Сижу на скамеечке, дою, руки болят с непривычки.
- Что это вы делаете, сестра?
Я и не заметила, как подошел генерал Абациев.
- Коров дою, ваше превосходительство.
Постоял, покачал головой, а вечером менонита прислал коров доить.
* * *
Ночью сестры дежурили по очереди. Четыре палаты по 40-50 больных в каждой. На каждую палату один дежурный санитар, а на все палаты одна сестра.
Почти все больные - тифозные. Всю ночь бегаешь из одной палаты в другую. Стонут, мечутся, бредят. Чувствуешь свое полное бессилие как-то облегчить, помочь. Минутами делается страшно. Особенно когда стоны превращаются в хрип... Подбегаешь, дыхания почти нет, больной затих, пульса нет. Только успеешь перекрестить, закрыть глаза - помер.
Захожу во время обхода в палату сыпнотифозных. Около умывальника стоит очень слабый выздоравливающий больной. В глубине палатки кричит, ругается в бреду сыпнотифозный армянин. Не успела я подойти, как он, как кошка, с быстротой молнии вскочил, перелетел через две-три кровати, бросился к умывальнику, схватил бутылку сулемы и размахнулся над головой слабого больного. Он убил бы его, но я успела схватить армянина за руку сзади, бутылка скользнула по черепу больного, слегка его задев... Армянин бросился на меня, повалил меня на пол, схватил за горло и стал душить.
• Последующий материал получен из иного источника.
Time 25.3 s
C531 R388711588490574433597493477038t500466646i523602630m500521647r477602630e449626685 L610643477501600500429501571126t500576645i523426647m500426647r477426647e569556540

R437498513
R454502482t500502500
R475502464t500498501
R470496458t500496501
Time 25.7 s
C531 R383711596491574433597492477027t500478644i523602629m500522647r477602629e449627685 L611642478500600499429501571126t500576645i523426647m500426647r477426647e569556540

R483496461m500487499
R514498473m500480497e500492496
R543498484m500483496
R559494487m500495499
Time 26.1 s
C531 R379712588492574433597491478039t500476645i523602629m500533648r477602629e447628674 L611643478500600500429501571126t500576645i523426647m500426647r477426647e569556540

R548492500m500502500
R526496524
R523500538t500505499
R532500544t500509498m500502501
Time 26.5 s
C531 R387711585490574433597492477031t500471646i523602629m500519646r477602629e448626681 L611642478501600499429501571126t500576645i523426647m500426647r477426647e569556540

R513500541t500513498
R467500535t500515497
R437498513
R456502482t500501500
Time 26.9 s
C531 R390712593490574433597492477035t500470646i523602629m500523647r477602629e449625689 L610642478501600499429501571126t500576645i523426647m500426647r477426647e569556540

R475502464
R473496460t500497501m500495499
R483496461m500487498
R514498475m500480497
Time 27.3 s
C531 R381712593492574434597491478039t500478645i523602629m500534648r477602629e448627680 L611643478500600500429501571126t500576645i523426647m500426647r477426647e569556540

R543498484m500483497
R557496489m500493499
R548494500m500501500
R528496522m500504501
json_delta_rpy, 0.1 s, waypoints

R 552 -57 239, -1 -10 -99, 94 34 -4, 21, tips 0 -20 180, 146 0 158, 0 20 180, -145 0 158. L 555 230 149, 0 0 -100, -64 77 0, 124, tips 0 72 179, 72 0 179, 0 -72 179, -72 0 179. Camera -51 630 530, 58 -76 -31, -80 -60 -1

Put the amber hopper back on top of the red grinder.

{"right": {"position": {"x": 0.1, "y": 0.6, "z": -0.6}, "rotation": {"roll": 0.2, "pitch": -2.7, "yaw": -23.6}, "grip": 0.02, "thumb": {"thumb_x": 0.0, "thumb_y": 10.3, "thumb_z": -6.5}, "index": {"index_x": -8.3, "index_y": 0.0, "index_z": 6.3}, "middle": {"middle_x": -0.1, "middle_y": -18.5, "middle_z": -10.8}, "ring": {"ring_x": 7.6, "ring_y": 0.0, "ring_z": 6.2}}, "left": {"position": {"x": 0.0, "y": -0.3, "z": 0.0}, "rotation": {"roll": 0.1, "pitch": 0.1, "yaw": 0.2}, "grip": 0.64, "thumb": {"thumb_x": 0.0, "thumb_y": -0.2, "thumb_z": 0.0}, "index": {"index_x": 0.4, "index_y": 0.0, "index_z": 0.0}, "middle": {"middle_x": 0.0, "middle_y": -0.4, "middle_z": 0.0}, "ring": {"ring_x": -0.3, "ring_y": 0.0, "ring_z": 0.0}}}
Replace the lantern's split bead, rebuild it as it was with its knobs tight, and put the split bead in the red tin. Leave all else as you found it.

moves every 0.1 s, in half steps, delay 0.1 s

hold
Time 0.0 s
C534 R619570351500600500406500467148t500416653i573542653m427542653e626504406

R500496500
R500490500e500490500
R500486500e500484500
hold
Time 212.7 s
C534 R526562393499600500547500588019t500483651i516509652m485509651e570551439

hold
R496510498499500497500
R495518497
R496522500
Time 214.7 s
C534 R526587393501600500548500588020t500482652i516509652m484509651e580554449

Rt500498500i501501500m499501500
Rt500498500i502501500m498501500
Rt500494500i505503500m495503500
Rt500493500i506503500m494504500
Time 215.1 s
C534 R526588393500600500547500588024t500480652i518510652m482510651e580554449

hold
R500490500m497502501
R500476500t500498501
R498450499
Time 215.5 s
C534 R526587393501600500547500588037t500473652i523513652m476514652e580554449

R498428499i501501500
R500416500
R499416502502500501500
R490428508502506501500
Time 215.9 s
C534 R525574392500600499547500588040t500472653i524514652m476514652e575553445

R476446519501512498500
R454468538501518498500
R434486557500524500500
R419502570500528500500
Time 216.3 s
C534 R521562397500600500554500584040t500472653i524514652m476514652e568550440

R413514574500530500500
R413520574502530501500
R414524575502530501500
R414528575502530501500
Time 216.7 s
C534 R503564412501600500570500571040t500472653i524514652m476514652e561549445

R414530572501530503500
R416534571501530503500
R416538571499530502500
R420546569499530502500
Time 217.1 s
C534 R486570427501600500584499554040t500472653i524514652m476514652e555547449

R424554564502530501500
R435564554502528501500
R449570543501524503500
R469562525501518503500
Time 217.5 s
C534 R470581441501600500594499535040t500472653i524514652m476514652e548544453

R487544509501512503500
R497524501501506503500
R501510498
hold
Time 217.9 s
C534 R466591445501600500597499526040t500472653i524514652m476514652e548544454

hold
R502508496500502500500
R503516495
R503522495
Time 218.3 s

Борясь, мы покатились по полу и завалили собою дверь. Руки больного стальными клещами сдавили мне горло... В дверь ломился дежурный санитар... Но открыть дверь он не мог. Каким-то образом мне удалось откатить армянина от дверей. В палату ворвались два санитара, схватили армянина, надели на него смирительную рубашку.